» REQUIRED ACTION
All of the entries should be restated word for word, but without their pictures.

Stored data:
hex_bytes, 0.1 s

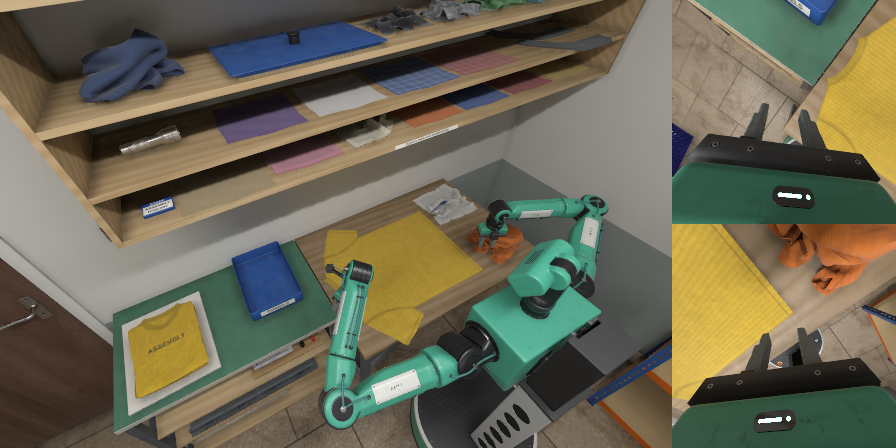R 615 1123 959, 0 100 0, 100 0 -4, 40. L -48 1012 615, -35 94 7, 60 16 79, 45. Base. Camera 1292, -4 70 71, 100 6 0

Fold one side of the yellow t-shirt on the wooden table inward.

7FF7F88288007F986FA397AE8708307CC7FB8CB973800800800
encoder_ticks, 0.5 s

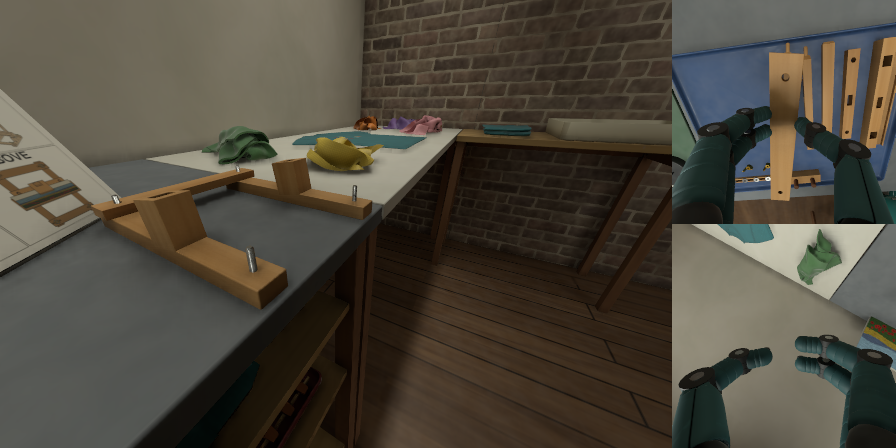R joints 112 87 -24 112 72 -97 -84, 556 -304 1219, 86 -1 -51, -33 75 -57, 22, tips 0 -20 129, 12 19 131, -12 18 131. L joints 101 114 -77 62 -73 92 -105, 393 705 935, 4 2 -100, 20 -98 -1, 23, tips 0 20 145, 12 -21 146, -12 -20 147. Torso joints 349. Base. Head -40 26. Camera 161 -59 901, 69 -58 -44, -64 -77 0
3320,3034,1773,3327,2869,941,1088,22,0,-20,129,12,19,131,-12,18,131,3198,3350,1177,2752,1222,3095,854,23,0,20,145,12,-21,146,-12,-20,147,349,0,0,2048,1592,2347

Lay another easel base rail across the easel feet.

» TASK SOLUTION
hex_bytes, 0.1 s

R 615 1123 959, 0 100 0, 100 0 -4, 40. L -48 1012 615, -35 94 7, 60 16 79, 45. Base. Camera 1292, -4 70 71, 100 6 0

Fold one side of the yellow t-shirt on the wooden table inward.

7FF7F88288007F986FA397AE8708307CC7FB8CB973800800800
encoder_ticks, 0.5 s

R joints 112 87 -24 112 72 -97 -84, 556 -304 1219, 86 -1 -51, -33 75 -57, 22, tips 0 -20 129, 12 19 131, -12 18 131. L joints 101 114 -77 62 -73 92 -105, 393 705 935, 4 2 -100, 20 -98 -1, 23, tips 0 20 145, 12 -21 146, -12 -20 147. Torso joints 349. Base. Head -40 26. Camera 161 -59 901, 69 -58 -44, -64 -77 0
3320,3034,1773,3327,2869,941,1088,22,0,-20,129,12,19,131,-12,18,131,3198,3350,1177,2752,1222,3095,854,23,0,20,145,12,-21,146,-12,-20,147,349,0,0,2048,1592,2347

Lay another easel base rail across the easel feet.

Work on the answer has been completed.